KabarIndonesia.id — Upaya pemulihan pascabencana di Sumatra terus dikebut. Pemerintah pusat menambah ratusan perangkat internet satelit Starlink guna memastikan konektivitas komunikasi di wilayah terdampak kembali normal.
Menteri Koordinator Bidang Pembangunan Manusia dan Kebudayaan (Menko PMK) Pratikno mengatakan, pemerintah menyalurkan tambahan 280 unit Starlink untuk daerah yang jaringan komunikasinya belum sepenuhnya pulih.
“Untuk daerah yang belum pulih (jaringan komunikasinya), saat ini kami menambahkan 280 unit Starlink. Bersamaan dengan itu, percepatan pemulihan jaringan komunikasi terus dilakukan,” ujar Menko PMK dalam keterangan resminya, Senin (29/12/2025).
Pratikno menjelaskan, hingga saat ini jaringan komunikasi di 14 kabupaten/kota yang tersebar di Aceh, Sumatra Utara (Sumut), dan Sumatra Barat (Sumbar) telah kembali berfungsi normal.
“Terkait dengan pemulihan jaringan listrik, pengiriman genset, mobil penjernih air, truk tangki, sumur siap pakai, toilet darurat, dan berbagai alat lainnya terus berlanjut dan mengikis pengoperasiannya,” paparnya.
Selain pemulihan infrastruktur dasar, pemerintah juga mencatat perkembangan status penanganan bencana di tiga provinsi tersebut. Hingga Senin (29/12), lebih dari separuh wilayah terdampak telah memasuki fase transisi dari tanggap darurat menuju rehabilitasi dan rekonstruksi.
Di Provinsi Aceh, tujuh kabupaten/kota telah masuk tahap transisi rehabilitasi, sementara 11 kabupaten/kota lainnya masih memperpanjang masa tanggap darurat.
Sementara di Sumatra Utara, delapan kabupaten/kota sudah berada pada fase transisi rehabilitasi, sedangkan delapan daerah lainnya masih dalam status tanggap darurat.

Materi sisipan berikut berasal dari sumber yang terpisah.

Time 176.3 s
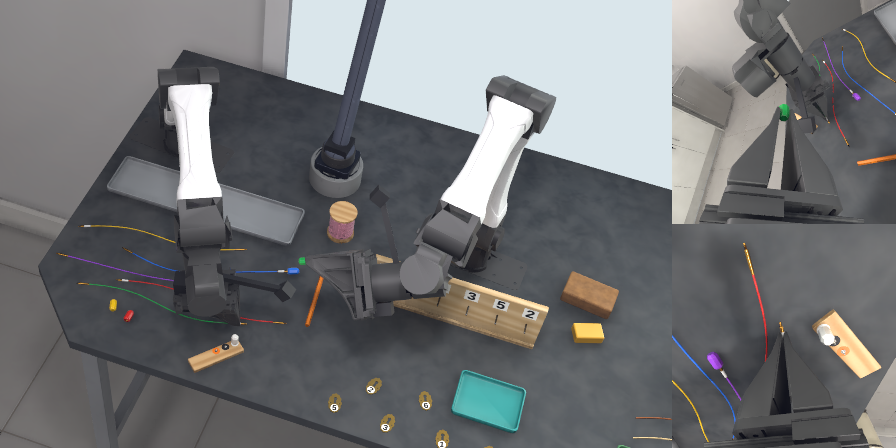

Adapun di Sumatra Barat, sebanyak 10 kabupaten/kota telah beralih ke fase transisi rehabilitasi, sementara tiga kabupaten/kota masih menetapkan status tanggap darurat.
“Daerah yang memperpanjang status tanggap darurat bertujuan agar wilayah-wilayah itu lebih siap masuk ke fase rehabilitasi dan,” tutur Menko PMK.
Langkah penambahan Starlink dan percepatan pemulihan infrastruktur diharapkan dapat mempercepat pemulihan aktivitas masyarakat serta memperkuat koordinasi penanganan bencana di lapangan.